Résumé:
The main objective of this thesis is to investigate the impact of uncertainties on the bearing
capacity of shallow foundations under seismic loading by employing probabilistic approaches.
At the first stage, the Karhunen-Loève (KL) expansion method within the context of random
field theory was utilized to explore the influence of soil and earthquake parameter randomness
on the seismic bearing capacity. The seismic bearing capacity equations established by Conti
(2018) were applied in the analysis for two soil types supporting shallow strip footings: purely
cohesive soil and cohesive-frictional soil.
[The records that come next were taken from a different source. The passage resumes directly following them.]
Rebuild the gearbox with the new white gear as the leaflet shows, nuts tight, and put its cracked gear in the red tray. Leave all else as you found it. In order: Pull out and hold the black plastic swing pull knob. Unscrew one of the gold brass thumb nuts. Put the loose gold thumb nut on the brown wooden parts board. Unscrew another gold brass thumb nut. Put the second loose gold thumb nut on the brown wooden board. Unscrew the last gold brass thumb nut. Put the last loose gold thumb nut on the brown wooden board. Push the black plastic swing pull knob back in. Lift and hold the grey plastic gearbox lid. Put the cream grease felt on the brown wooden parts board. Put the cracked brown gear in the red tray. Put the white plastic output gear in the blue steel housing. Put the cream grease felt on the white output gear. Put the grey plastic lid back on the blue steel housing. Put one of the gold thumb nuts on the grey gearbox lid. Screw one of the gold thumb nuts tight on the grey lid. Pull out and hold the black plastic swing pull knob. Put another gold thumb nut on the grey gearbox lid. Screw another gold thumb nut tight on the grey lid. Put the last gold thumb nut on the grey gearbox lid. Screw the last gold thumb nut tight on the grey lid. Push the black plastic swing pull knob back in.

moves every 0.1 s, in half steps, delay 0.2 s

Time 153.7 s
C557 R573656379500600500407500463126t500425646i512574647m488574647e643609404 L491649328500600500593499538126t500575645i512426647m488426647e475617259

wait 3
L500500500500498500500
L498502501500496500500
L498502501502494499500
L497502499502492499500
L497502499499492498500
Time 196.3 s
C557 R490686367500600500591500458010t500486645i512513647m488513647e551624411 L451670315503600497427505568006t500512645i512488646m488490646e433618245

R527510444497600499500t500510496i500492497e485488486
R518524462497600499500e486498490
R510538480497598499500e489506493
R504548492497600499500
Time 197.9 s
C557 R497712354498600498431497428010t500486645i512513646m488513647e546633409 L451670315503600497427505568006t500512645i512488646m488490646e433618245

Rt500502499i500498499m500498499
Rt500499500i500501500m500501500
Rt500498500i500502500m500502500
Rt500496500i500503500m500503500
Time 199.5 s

The results indicated that, in the context of statistical
and probabilistic results, prioritizing the coefficient of variation is essential for accurately
capturing the variability and making reliable inferences. At the second stage, a formulation for
determining the seismic bearing capacity factor of a shallow strip footing influenced by
torsional surface wave propagation and resting on anisotropic non-homogeneous soil was
presented. The limit equilibrium method in conjunction with the pseudo-dynamic approach are
used. In addition to that, a reliability analysis based on Monte Carlo simulation was conducted
in order to incorporate the soil-earthquake uncertainties and investigating their effects. It was
found that the proposed seismic bearing capacity factor can be applicable in order to quantify
the torsional wave propagation, the anisotropy and the non-homogeneity of the soil properties.